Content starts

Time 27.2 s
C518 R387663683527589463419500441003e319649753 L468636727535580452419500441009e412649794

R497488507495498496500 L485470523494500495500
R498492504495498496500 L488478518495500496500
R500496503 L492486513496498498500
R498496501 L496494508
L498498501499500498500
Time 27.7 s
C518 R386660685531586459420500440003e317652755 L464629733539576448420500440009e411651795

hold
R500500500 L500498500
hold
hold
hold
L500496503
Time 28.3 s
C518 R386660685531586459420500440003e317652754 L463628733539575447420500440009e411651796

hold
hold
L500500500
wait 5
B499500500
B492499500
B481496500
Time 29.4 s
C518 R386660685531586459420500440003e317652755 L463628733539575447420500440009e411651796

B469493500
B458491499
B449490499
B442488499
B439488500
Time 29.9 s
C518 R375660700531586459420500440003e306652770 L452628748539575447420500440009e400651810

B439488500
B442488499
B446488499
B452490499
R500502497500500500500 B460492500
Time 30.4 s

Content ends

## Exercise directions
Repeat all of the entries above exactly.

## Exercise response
Time 27.2 s
C518 R387663683527589463419500441003e319649753 L468636727535580452419500441009e412649794

R497488507495498496500 L485470523494500495500
R498492504495498496500 L488478518495500496500
R500496503 L492486513496498498500
R498496501 L496494508
L498498501499500498500
Time 27.7 s
C518 R386660685531586459420500440003e317652755 L464629733539576448420500440009e411651795

hold
R500500500 L500498500
hold
hold
hold
L500496503
Time 28.3 s
C518 R386660685531586459420500440003e317652754 L463628733539575447420500440009e411651796

hold
hold
L500500500
wait 5
B499500500
B492499500
B481496500
Time 29.4 s
C518 R386660685531586459420500440003e317652755 L463628733539575447420500440009e411651796

B469493500
B458491499
B449490499
B442488499
B439488500
Time 29.9 s
C518 R375660700531586459420500440003e306652770 L452628748539575447420500440009e400651810

B439488500
B442488499
B446488499
B452490499
R500502497500500500500 B460492500
Time 30.4 s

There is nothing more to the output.